Tag Archives: Politics

What we won

Rachel Maddow lays it out:

What we stopped:

We are not going to have a Supreme Court that will overturn Roe v. Wade. There will be no more Antonin Scalias and Samuel Alitos added to this Court.

We’re not going to repeal health reform. Nobody is going to kill Medicare and make old people in this generation or any other generation fight it out on the open market to try to get themselves health insurance. […]

We are not going to give a 20% tax cut to millionaires and billionaires and expect programs like food stamps and kids’ health insurance to cover the cost of that tax cut.

We’re not going to make you clear it with your boss if you want to get birth control under the insurance plan you’re on. We are not going to redefine rape. We are not going to amend the United States Constitution to stop gay people from getting married.

We are not going to double Guantanamo. We are not eliminating the Department of Energy or the Department of Education or housing at the federal level. We are not going to spend $2 trillion on the military that the military does not want.

We are not scaling back on student loans, because the country’s new plan is that you should borrow money from your parents.

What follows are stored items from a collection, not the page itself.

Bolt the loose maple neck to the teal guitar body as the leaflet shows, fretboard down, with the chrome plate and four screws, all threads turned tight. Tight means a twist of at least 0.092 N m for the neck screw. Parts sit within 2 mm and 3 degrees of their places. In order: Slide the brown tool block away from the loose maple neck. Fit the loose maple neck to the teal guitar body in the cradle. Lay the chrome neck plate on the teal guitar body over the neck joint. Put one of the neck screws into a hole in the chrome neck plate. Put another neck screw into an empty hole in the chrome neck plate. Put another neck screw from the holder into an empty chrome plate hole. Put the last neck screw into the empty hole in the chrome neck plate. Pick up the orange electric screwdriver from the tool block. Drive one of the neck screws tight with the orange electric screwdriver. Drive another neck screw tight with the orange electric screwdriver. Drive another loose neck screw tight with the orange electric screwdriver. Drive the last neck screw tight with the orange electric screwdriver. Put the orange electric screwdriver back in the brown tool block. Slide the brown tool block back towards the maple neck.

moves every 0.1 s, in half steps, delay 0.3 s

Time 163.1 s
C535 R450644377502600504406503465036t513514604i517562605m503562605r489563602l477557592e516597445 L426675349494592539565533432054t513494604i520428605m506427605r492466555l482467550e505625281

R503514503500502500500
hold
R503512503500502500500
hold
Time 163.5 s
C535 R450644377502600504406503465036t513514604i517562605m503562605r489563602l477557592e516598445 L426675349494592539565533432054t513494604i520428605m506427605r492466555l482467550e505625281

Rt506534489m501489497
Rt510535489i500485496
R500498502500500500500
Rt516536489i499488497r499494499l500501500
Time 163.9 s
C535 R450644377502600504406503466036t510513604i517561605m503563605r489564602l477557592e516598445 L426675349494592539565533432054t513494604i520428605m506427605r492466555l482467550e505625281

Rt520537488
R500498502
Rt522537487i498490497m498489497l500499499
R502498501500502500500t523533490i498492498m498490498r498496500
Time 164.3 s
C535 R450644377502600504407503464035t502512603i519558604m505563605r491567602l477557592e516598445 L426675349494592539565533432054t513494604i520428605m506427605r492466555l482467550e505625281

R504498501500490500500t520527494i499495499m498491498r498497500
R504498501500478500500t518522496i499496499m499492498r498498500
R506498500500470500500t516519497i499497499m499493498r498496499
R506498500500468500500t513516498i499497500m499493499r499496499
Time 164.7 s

We are not vetoing the Dream Act. We are not self-deporting. We are not letting Detroit go bankrupt. We are not starting a trade war with China on Inauguration Day in January. […] We are not going to have a foreign policy stocked with architects of the Iraq War.

We are not going to do it. We had the choice to do that if we wanted to do that as a country. And we said no, last night, loudly. […]

What we gained:

So last night, the Democratic senator who was supposed to be the most endangered incumbent in the country not only won, she won by 16 points.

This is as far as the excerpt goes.